They rarely say something is not possible. They rarely say no outright.
They more often than not will say "Let me think about it and get back to you." They understand how delicate an idea is and how valuable it could be.
Being a problem solver every day, coming across new situations and getting better at it means this mindset is a normal, expected thing.
Problem solving is an optimistic skill, not pessimistic.
Problem solvers live in possibility, tempered by healthy, but not poisoning doubt.
What does this leave?
Those who are so full of their own doubts that they start to believe in the insurmountability of their doubts. They turn, like evangelists to spread their viewpoint and validate their insecurity and bring others down with their doubts.
I call them, the the doubt worshippers. Blind doubt is as painful as blind faith to me; especially where creativity and innovation are expected to occur.
Starting with a seed of believing in logical thought and debate, doubters now feed the monster of doubt, and live and see life through doubts, first, instead of possibilities tempered by doubts.
Doubters look at everything with what they believe to be a critical eye. Rather, it is one of doubt seeking to destroy, not tempering possibility so it may have a chance at succeeding.
Doubters love to play the position of contrarian, having something grand to say that's generally the opposite of whatever is being said, just to fuel their doubt muscle. Doubters are generally risk averse. Doubters generally avoid pushing their limits and growing. Yet, they're so smart and logical and skeptical.
Still, great things only seem to get accomplished in the realm of possibility and creativity.
Exclusive doubters kill creativity and innovation.
I generally avoid self-doubting doubters. If a scoffing, smarmy, self-absorbed know it all can't openly entertain an opinion that isn't theirs, isn't really as open of a mind as advertised. Logic is a great tool, but it is not where creativity resides. Doubt and logic can be used to fuel ignorant, stupid, petty and fanatic ends as easy as anything.

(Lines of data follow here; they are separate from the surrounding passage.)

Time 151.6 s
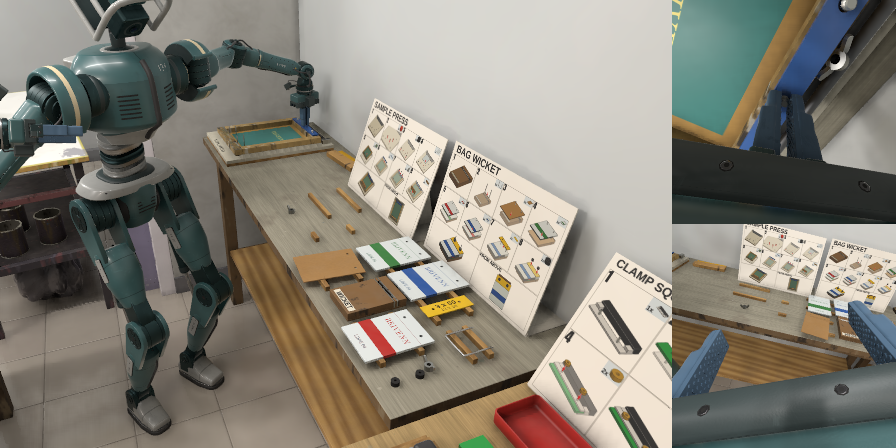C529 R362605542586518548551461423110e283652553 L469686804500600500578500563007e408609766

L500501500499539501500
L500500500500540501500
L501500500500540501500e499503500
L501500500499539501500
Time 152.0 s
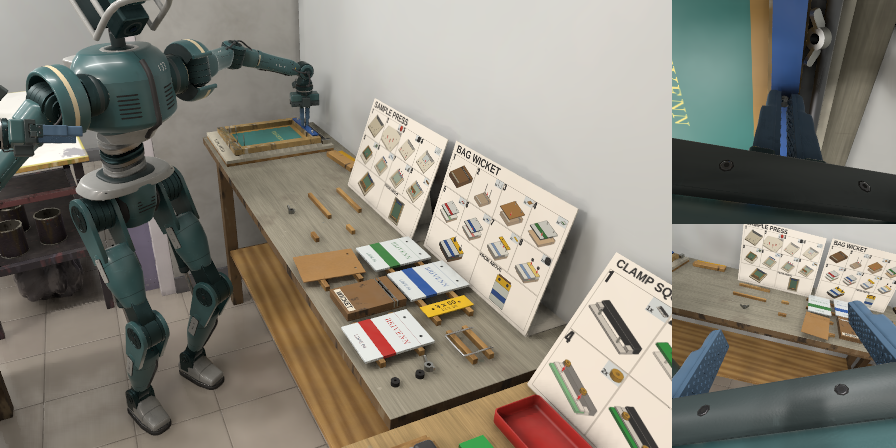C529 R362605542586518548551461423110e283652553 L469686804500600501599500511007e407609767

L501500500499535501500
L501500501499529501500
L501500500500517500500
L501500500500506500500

There's too many folks who try to fake it until they make it. They are driven by managing their insecurities instead of building their strengths. Unfortunately you can't fake being able to learn the details, see how the dots could connect and making a new reality that actually works with them.
Find and cherish those who know the balance of living in creative and innovative possibility and letting the doubts be a healthy, but not ruling force.

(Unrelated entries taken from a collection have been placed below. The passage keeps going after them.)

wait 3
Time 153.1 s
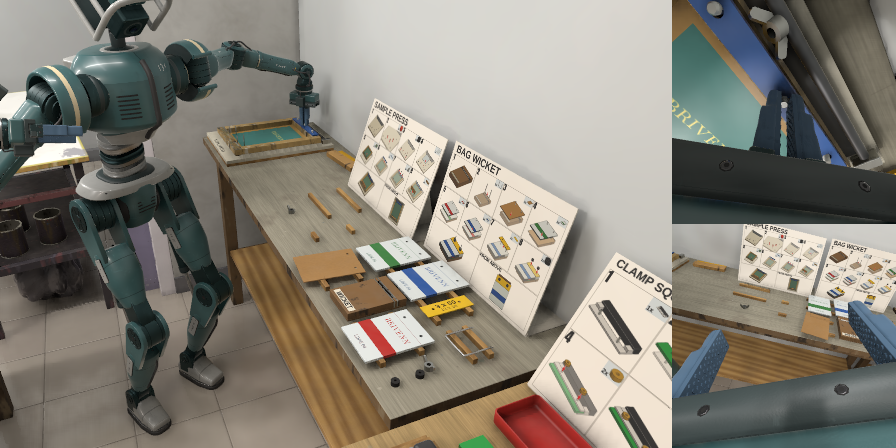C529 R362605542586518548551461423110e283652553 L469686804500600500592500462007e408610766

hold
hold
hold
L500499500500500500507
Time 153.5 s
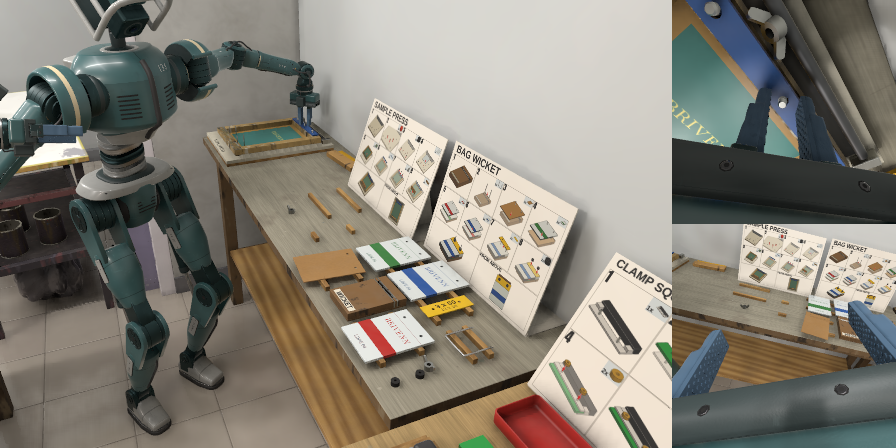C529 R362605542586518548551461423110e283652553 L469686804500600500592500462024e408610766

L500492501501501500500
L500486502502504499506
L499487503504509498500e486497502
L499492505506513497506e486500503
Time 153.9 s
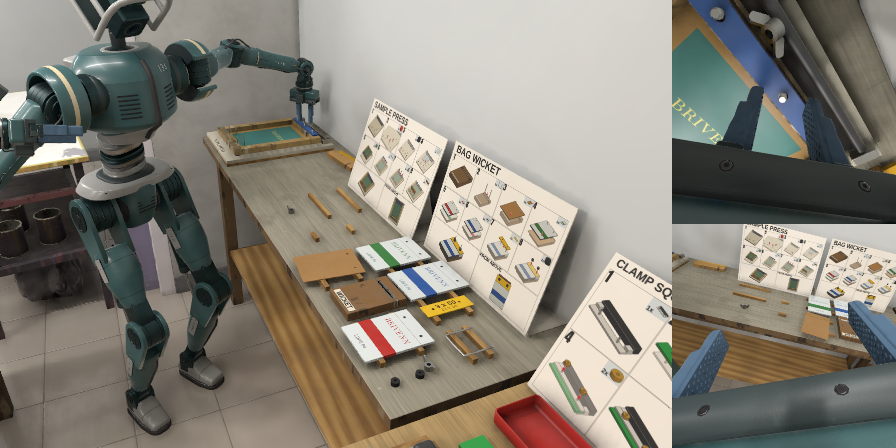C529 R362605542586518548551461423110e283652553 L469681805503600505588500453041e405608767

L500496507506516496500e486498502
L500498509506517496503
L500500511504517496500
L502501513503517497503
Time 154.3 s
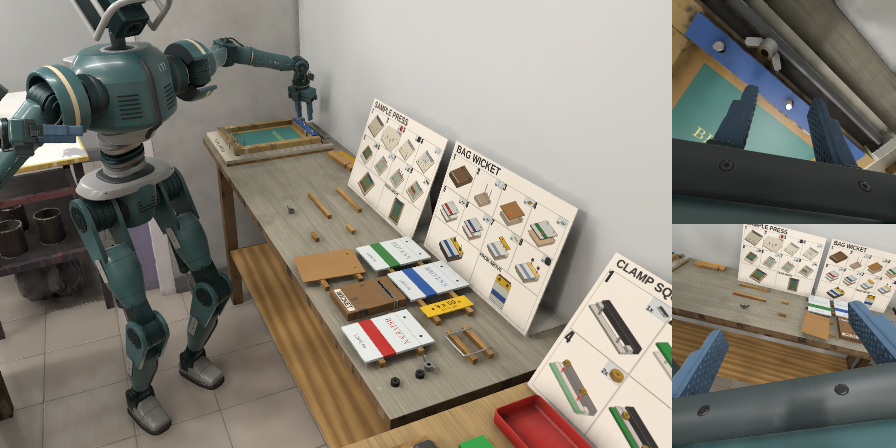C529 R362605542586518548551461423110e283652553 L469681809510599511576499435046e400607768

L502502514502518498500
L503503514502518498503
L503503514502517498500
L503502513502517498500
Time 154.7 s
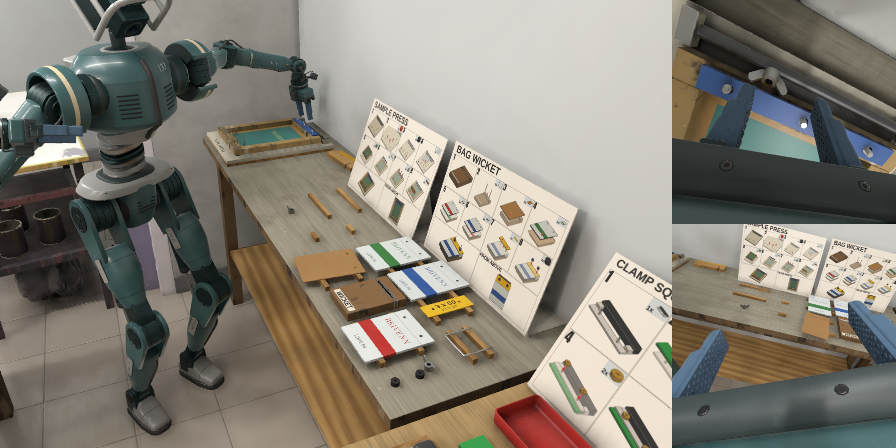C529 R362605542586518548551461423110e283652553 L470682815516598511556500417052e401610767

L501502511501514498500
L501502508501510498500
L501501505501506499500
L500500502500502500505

> The doubt worshippers. Starting with a seed of believing in logical thought and debate, they now live and see life through doubts, first, instead of possibilities tempered by doubts. They look at everything with what they believe to be a critical eye, but it is one of doubt, and not possibility. Great things only get accomplished in the realm of possibility and creativity.
I'm sure I'm not the only one, but I can't stand these people. I've worked with one directly. The most frustrating part of the experience is even when you prove time and time again, that the goals they are so pessimistic about are achievable, they do not alter their outlook on future goals! It's as if their only comfort is in predicting failure and then passively ensuring it.
One really important lesson I learned early in my career came about 4 years in. I had finally moved to Silicon Valley, and I was still relatively junior, but always had ideas on tweaks or features we could add to the product. The senior engineer was very scruffy and cantankerous at times, which made him unapproachable to many people. But he was very good and very experienced.
However, every single time I brought an idea to him about a change I thought would be useful, he never said no. Not once. We would talk about it, and usually say "okay, well give it a shot." Of course, not all my ideas were winners, but he never shot them down outright. He was extremely supportive of other people's ideas, even from a junior person like me, and it really made a very deep impression on me.
As other people have said, it's very easy to say no, point out why something won't work, and kill further discussion to keep the status quo. It's a lot harder to say that someone's new idea is a good one and even harder to lend support to it. To this day, every time I talk with someone about a feature or idea, I think about my experiences with him, and try to pass that support that I received along to the more junior engineers I work with.
I think sometimes when a senior person has so much experience in how the dots connect, interact, how the data impacts other data, they might run into a groundhog day syndrome where people keep making the same "discoveries" over and over, without looking to see if an idea has been tried before.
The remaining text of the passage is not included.